Une autre part devrait être consacrée à la réfection ou à la construction de salles de classes.
En Papouasie-Nouvelle-Guinée, par ailleurs, l’UE a récemment soutenu des projets de microcrédit en milieu rural, en particulier pour les régions les plus isolées du pays.
Aux îles Salomon, cette semaine, le Premier ministre Derek Sikua, en visite à Bruxelles, annonçait qu’il avait décroché, après des entretiens avec les autorités européennes, dont Jose Manuel Barroso et Herman Van Rompuy (Président de l’UE), une nouvelle enveloppe de l’ordre de 15 millions d’euros, au titre d’un appui direct au budget de la nation.

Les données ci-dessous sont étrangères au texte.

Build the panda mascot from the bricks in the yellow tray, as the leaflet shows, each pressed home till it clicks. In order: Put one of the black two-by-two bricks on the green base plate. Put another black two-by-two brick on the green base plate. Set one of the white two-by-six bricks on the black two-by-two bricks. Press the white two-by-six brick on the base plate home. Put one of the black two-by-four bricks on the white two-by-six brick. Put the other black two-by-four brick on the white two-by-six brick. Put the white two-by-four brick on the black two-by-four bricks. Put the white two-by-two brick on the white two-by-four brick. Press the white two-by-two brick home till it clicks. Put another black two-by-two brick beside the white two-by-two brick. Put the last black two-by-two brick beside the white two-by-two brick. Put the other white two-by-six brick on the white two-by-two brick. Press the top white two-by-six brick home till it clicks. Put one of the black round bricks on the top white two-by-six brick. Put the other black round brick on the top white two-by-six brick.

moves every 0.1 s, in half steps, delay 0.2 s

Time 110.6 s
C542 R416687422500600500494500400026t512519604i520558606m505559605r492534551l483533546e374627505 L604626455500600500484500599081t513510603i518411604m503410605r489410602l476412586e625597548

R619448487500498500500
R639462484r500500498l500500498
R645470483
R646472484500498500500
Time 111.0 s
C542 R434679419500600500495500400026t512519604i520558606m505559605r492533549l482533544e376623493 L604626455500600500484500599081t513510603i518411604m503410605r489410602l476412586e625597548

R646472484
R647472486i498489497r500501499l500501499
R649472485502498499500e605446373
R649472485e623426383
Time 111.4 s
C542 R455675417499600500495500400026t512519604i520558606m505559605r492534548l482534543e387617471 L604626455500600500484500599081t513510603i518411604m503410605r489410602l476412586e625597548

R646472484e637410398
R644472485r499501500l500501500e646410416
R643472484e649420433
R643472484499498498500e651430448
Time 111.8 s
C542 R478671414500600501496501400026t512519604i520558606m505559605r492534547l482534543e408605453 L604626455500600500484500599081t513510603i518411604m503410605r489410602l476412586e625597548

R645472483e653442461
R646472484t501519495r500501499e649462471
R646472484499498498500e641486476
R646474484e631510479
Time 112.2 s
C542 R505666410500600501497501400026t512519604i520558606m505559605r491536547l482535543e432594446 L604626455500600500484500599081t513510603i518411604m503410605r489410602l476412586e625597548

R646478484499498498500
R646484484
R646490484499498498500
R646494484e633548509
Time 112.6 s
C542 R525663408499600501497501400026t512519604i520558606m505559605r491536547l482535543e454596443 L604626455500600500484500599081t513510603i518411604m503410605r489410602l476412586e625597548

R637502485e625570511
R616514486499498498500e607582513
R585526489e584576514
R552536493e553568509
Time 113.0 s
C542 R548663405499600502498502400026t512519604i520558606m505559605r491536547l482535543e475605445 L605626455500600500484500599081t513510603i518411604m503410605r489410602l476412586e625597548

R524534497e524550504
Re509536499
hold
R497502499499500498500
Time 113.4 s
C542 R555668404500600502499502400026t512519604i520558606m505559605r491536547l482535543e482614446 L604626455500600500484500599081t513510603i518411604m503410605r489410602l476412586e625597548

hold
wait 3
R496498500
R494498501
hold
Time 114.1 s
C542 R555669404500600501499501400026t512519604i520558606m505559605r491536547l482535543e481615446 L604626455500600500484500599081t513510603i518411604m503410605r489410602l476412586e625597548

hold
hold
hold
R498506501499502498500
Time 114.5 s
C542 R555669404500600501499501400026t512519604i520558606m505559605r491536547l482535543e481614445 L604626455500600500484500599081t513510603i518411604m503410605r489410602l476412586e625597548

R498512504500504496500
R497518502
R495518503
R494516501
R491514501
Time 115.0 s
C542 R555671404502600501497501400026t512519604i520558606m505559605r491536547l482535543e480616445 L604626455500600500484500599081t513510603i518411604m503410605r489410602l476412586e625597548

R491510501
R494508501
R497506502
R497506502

Seule réserve européenne : les îles Salomon doivent maintenant faire en sorte d’être en conformité avec les critères de la Banque Mondiale et du Fons Monétaire International.
Les dossiers évoqués à Bruxelles avec les îles Salomon ont notamment couvert des questions financières, d’aide au développement, les élections législatives de cette année, les réformes politiques et économiques, le processus de réconciliation enclenché depuis la guerre civile (1998-2003) qui avait nécessité une internationale régionale sous commandement australien, en juillet 2003, et les changements climatiques.
Pour l’organisation des législatives de cette année, M. Sikua n’a pas fait secret de son désir de voir l’UE participer aux frais de financement de ce scrutin, dont la dernière édition, en 2006, avait été suivie de violentes émeutes dans la capitale et d’un changement de Premier ministre.
À Vanuatu aussi, l’UE a apporté un soutien financier direct au budget national.
Mi-décembre 2009, le Chargé d’Affaires européen à Port-Vila, Nicolás Berlanga, assortissant lui aussi son annonce des réserves d’usage concernant la compatibilité avec les normes FMI, donnait le feu vert à la contribution européenne au budget vanuatuan, à hauteur de 105 millions de Vatu (772.000 euros), au titre de l’aide à la poursuite des réformes économiques, mais aussi des secteurs clés que sont l’éducation et la santé publiques.
Un autre volet concerne, à Vanuatu, un projet d’aide aux agriculteurs et là aussi, au développement des systèmes de microcrédit en milieu rural, pour un total estimé à une soixantaine de milliers d’euros.
Tuvalu : gestion des déchets
Mi-février, enfin, au plan des récentes actions européennes en Océanie, une convention portant sur quelque 4,4 millions d’euros a été signée avec le petit État de Tuvalu, avec comme priorités une aide à la gestion et au traitement des déchets, une amélioration des systèmes d’hygiène publique (et notamment des fosses septiques) et de distribution d’eau potable.
Toujours dans le cadre du dixième FED, cette enveloppe est censée promouvoir une culture de traitement durable des déchets basée sur le recyclage et le tri sélectif, ainsi que la collecte de l’eau de pluie, dans ce petit État qui a été le plus souvent cité, ces dernières années, comme étant l’un des plus menacés par la montée du niveau des océans, associée aux changements climatiques.